Much easier to read and hopefully to parse.

I am not going to write here about the actual implementation of IXmlSerializable. There are plenty of tutorials on the Internet about that. It's not pretty, :) but not too difficult, either.

What was the purpose of this exercise? Now I can send a complex object to SQL in a single query, making inserts and updates simple and not requiring at a call for each instance of each type of complex object. Now, is it fast? I have no idea. Certainly if performance is needed, perhaps the UDT/DataTable approach is faster. However you will have to define a type for each type that you send as a DataTable to a stored procedure.
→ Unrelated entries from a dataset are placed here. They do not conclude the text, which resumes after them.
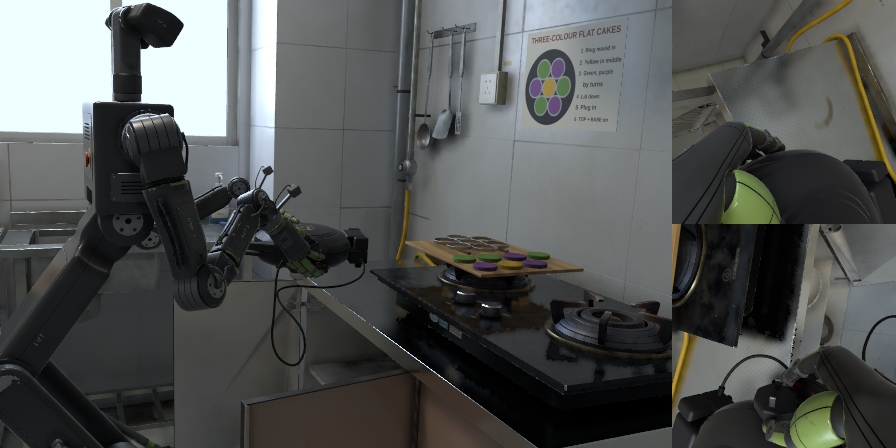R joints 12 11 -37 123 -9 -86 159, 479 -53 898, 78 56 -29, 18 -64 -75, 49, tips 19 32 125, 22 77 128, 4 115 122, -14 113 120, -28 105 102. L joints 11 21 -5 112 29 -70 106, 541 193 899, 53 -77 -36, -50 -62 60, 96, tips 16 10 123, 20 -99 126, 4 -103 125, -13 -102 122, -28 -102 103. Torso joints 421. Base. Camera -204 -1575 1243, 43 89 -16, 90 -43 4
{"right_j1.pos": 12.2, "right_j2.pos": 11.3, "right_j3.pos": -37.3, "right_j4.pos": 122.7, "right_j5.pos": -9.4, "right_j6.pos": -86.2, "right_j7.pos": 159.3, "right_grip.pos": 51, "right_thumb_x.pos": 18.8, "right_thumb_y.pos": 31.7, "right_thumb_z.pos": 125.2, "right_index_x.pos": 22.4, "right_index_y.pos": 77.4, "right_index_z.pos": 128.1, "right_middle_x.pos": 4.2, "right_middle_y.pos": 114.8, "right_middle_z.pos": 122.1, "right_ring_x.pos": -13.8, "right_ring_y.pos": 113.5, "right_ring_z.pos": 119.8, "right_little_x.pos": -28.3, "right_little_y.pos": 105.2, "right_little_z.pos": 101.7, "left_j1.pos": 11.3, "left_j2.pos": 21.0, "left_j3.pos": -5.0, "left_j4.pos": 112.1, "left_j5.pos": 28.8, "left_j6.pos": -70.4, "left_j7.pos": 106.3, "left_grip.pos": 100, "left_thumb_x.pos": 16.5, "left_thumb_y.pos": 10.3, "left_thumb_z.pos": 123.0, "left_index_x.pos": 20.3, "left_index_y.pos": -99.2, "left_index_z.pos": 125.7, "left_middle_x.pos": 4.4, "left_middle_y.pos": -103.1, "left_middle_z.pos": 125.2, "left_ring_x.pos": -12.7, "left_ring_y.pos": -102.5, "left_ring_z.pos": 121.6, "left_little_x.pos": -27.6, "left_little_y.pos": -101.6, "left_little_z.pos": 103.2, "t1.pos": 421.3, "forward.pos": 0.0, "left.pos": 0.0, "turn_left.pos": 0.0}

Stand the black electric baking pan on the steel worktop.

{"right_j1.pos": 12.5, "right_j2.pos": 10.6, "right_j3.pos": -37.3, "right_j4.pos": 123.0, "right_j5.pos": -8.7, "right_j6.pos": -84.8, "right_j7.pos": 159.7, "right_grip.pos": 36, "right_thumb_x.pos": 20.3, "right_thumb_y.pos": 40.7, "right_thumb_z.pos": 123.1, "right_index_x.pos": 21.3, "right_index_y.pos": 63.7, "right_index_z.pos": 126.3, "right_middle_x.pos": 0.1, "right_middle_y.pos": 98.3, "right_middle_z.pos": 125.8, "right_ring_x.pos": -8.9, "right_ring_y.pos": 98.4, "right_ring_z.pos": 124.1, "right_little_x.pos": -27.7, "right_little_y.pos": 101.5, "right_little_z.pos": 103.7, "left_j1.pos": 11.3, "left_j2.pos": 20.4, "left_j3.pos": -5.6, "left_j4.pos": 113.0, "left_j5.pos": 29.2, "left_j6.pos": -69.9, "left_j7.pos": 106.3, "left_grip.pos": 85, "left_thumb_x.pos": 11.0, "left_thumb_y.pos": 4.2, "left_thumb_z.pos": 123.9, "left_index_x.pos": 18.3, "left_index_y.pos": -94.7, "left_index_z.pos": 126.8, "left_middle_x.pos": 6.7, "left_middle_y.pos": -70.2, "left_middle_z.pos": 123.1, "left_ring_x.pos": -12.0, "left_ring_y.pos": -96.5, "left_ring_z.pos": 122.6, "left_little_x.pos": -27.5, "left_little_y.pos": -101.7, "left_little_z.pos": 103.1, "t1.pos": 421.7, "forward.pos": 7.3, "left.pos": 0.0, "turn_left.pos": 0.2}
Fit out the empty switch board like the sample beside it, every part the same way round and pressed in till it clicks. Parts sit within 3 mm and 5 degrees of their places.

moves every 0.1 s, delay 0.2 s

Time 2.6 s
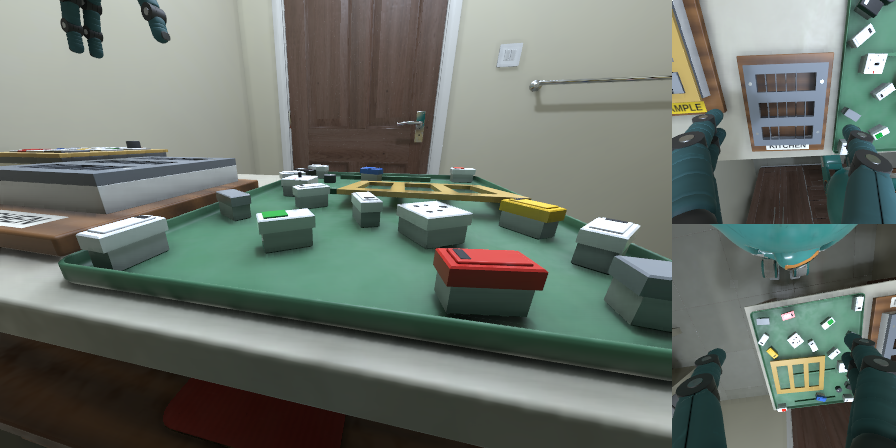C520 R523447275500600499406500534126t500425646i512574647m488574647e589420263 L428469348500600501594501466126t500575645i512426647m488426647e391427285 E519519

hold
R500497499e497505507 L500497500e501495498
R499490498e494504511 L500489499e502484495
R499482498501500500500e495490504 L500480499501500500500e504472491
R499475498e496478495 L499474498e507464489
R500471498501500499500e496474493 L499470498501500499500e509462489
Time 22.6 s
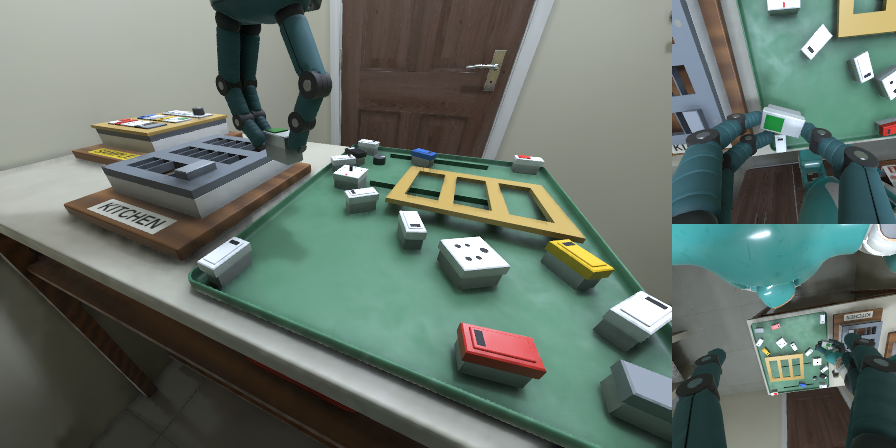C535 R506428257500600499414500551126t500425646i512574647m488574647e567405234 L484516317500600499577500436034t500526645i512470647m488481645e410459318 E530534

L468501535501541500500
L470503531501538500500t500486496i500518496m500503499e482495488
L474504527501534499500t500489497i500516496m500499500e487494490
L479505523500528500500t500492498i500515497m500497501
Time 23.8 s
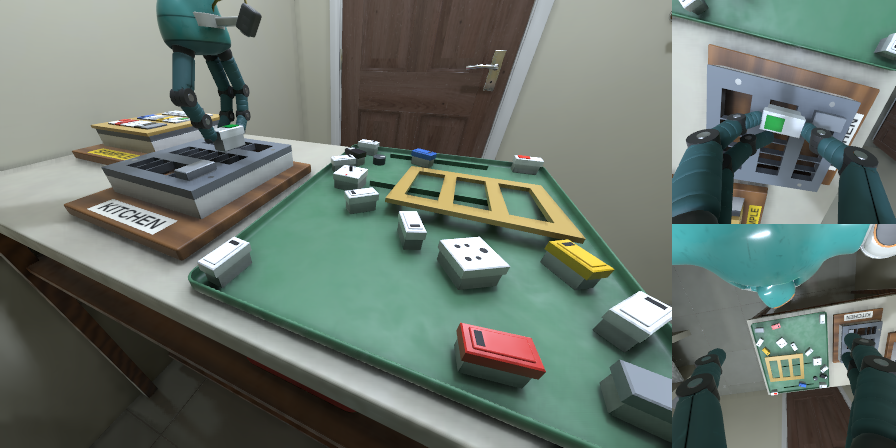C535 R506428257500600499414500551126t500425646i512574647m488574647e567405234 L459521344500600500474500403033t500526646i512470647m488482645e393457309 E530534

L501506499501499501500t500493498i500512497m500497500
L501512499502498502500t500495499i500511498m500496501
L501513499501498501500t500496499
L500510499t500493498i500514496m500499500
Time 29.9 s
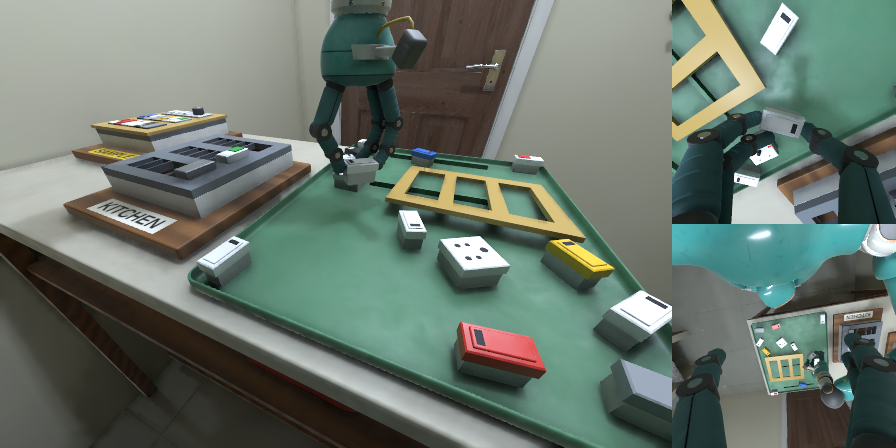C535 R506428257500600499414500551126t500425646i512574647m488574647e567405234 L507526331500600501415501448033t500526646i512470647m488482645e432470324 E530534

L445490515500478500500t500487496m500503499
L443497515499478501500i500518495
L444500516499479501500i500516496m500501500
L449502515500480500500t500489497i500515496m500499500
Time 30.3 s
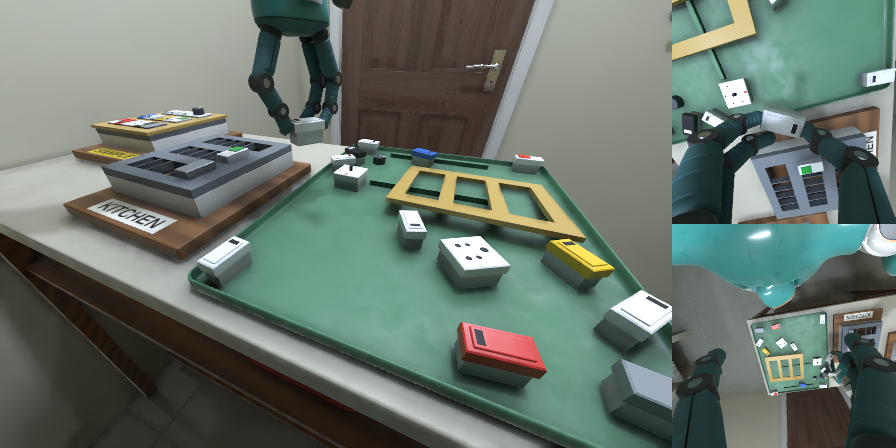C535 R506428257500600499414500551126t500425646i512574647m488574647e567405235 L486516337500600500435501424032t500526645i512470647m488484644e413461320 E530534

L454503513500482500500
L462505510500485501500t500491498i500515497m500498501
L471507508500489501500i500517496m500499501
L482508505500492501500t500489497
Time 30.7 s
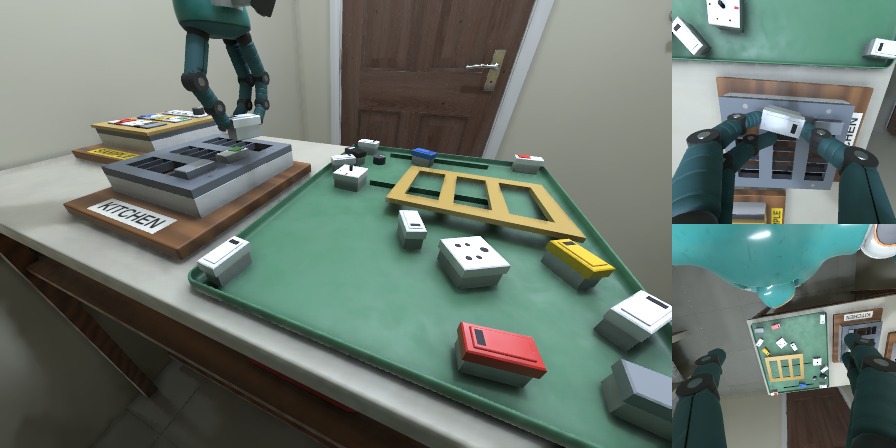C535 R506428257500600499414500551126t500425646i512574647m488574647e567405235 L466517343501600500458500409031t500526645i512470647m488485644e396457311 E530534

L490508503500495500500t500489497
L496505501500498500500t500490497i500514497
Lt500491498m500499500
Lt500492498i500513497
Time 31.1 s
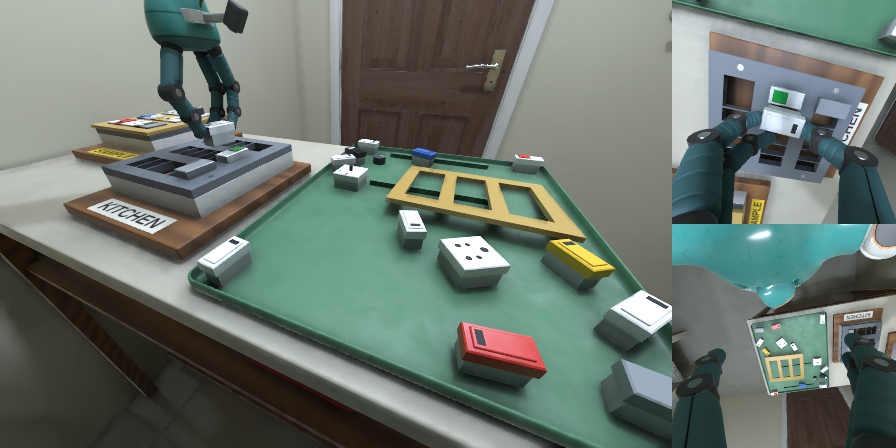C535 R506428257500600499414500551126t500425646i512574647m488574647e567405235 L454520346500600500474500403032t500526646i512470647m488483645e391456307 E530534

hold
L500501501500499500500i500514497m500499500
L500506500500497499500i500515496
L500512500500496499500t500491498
An alternative can be a binary serializer and a CLR SQL function that translates it into tables. However, in my project I need to easily implement very custom API methods and to control every aspect, including tracing and profiling the various SQL calls. I believe the customized IXmlSerializable/XML in SQL approach is a reasonable one.

As always, I hope this helps someone.

1 comments:

Andrei Rînea said...

Very good points raised against UDTs... haven't realized all of them till now.